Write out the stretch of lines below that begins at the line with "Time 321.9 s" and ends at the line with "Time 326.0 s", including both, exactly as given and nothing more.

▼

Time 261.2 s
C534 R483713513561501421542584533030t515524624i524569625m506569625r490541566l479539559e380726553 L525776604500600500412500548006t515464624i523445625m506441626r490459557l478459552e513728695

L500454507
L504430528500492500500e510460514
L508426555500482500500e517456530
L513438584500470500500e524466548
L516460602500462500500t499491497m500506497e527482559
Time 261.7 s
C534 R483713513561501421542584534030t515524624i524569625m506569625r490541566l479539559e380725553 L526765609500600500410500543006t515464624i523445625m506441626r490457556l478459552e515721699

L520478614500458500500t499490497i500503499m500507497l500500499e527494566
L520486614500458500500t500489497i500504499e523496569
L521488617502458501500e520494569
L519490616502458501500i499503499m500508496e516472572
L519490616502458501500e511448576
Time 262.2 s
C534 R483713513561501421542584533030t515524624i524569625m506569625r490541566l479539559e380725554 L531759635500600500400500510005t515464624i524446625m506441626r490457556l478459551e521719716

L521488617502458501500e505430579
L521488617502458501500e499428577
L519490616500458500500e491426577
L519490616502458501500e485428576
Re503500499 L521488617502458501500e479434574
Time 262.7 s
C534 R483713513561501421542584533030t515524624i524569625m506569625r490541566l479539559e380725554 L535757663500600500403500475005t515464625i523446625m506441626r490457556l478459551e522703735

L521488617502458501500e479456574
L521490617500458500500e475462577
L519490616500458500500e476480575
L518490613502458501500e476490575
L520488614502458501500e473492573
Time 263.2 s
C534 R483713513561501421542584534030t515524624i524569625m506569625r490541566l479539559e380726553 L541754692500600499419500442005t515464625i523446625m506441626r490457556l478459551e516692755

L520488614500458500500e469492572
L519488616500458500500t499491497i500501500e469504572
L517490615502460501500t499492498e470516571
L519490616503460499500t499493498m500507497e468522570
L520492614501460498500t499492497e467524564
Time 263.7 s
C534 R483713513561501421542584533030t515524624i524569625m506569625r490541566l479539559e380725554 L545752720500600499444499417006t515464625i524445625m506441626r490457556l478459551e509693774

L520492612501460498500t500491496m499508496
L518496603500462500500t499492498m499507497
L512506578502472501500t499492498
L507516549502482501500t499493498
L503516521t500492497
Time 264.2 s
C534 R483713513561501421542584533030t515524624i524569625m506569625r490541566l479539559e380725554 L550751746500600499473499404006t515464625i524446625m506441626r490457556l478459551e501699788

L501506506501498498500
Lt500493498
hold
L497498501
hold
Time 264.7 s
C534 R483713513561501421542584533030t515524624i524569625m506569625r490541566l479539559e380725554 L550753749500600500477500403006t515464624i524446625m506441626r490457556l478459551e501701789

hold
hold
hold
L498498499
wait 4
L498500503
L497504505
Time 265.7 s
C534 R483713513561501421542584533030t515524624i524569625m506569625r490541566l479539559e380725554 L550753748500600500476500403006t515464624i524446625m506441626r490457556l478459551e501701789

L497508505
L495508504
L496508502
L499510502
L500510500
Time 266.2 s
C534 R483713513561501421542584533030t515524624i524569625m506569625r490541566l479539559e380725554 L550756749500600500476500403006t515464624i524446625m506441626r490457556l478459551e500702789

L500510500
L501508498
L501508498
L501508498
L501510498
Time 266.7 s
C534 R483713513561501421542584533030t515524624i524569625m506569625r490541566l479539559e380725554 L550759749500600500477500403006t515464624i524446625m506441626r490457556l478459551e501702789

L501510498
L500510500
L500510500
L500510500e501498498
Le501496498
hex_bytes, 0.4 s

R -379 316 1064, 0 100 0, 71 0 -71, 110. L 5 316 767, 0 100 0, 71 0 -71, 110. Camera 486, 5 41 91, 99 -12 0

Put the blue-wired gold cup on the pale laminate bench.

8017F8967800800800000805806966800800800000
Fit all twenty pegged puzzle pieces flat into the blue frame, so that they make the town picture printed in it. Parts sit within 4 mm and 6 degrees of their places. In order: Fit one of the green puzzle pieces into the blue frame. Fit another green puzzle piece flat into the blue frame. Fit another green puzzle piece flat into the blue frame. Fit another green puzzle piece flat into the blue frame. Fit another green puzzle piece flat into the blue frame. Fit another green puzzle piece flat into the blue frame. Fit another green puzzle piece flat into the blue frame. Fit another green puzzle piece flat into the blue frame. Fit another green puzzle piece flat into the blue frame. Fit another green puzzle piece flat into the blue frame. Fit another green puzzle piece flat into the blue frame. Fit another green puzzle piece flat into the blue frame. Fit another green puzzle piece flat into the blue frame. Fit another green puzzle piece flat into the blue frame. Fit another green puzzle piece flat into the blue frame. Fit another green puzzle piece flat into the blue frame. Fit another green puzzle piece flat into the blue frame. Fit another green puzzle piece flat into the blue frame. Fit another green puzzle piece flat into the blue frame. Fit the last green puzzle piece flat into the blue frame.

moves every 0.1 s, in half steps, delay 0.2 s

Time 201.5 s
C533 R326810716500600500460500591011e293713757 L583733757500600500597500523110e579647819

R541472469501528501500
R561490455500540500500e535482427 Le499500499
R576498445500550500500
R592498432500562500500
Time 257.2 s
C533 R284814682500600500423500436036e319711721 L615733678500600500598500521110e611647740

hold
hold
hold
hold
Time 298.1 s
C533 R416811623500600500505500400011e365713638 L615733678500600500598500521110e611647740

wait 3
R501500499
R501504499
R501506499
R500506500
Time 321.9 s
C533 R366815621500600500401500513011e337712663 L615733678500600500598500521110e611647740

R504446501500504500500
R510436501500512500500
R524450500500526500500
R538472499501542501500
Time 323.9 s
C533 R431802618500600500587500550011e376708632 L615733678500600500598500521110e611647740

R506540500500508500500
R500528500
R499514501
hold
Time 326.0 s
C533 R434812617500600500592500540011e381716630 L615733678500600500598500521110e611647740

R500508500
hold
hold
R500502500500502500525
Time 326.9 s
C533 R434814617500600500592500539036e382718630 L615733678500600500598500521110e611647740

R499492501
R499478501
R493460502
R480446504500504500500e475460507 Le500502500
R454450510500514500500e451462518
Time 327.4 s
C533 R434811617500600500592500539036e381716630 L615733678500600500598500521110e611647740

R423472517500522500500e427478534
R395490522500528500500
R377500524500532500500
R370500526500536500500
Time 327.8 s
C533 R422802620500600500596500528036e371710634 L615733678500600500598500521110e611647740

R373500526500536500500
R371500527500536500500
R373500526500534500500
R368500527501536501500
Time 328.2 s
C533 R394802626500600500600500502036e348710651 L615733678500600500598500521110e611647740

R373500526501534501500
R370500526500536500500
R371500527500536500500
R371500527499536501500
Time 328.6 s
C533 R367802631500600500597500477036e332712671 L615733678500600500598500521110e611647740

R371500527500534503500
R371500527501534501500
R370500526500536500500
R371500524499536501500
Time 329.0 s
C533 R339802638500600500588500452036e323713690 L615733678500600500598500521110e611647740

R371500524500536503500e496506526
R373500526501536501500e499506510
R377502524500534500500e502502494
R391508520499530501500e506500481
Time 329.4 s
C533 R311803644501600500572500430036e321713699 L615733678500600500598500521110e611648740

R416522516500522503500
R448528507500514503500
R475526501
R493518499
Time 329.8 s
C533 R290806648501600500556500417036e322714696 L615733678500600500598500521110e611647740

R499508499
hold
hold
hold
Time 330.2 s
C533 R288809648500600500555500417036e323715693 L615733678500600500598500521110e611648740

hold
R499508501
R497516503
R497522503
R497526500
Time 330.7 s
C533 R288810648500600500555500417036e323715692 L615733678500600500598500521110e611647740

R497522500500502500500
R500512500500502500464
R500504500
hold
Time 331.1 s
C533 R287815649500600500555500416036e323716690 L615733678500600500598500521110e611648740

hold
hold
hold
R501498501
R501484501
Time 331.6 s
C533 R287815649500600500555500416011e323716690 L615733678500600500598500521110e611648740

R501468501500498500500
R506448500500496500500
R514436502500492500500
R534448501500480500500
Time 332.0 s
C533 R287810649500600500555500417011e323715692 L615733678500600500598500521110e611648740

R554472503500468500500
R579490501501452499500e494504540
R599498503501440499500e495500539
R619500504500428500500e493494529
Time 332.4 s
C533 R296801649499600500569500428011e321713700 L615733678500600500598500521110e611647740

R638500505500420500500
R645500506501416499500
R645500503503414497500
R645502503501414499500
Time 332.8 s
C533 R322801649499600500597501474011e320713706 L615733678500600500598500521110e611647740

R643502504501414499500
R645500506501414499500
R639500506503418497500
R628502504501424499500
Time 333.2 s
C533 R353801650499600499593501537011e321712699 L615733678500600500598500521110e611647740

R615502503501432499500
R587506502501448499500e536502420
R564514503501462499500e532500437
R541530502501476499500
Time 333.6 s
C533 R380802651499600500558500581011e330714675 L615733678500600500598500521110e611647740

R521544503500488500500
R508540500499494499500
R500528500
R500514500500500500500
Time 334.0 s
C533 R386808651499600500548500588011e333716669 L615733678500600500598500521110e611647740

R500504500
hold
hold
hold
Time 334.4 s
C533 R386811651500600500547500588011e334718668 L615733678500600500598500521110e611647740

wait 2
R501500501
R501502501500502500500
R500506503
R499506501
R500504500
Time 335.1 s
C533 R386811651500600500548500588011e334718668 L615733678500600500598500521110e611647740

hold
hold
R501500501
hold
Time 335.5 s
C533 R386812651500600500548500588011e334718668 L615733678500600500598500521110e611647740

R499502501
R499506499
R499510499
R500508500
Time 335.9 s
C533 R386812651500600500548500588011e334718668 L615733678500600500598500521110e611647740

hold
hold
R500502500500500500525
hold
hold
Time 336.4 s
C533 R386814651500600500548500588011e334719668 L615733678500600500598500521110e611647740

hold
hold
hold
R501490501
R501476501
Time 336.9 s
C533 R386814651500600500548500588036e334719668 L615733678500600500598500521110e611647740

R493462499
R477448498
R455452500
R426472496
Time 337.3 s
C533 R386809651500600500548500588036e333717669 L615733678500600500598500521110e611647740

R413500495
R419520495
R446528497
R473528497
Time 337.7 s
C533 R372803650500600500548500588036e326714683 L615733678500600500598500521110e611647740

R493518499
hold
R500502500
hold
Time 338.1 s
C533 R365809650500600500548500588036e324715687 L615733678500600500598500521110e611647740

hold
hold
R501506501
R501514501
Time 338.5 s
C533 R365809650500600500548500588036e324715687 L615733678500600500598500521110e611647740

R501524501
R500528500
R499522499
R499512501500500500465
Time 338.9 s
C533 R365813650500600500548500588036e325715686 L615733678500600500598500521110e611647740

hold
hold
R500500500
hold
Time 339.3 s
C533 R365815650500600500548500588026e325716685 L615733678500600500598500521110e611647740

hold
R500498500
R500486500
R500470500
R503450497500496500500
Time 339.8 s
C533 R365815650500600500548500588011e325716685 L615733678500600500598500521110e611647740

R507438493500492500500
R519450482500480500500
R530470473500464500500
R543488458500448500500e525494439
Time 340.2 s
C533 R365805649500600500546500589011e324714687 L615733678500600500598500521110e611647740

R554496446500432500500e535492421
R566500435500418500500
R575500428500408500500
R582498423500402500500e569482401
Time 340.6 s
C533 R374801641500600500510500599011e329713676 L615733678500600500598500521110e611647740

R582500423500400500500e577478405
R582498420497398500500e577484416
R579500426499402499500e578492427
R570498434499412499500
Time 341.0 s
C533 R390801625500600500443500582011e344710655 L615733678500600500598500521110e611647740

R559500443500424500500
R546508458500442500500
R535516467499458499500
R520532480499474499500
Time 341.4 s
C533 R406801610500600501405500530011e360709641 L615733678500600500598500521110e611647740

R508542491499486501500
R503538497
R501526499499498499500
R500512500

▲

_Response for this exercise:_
Time 321.9 s
C533 R366815621500600500401500513011e337712663 L615733678500600500598500521110e611647740

R504446501500504500500
R510436501500512500500
R524450500500526500500
R538472499501542501500
Time 323.9 s
C533 R431802618500600500587500550011e376708632 L615733678500600500598500521110e611647740

R506540500500508500500
R500528500
R499514501
hold
Time 326.0 s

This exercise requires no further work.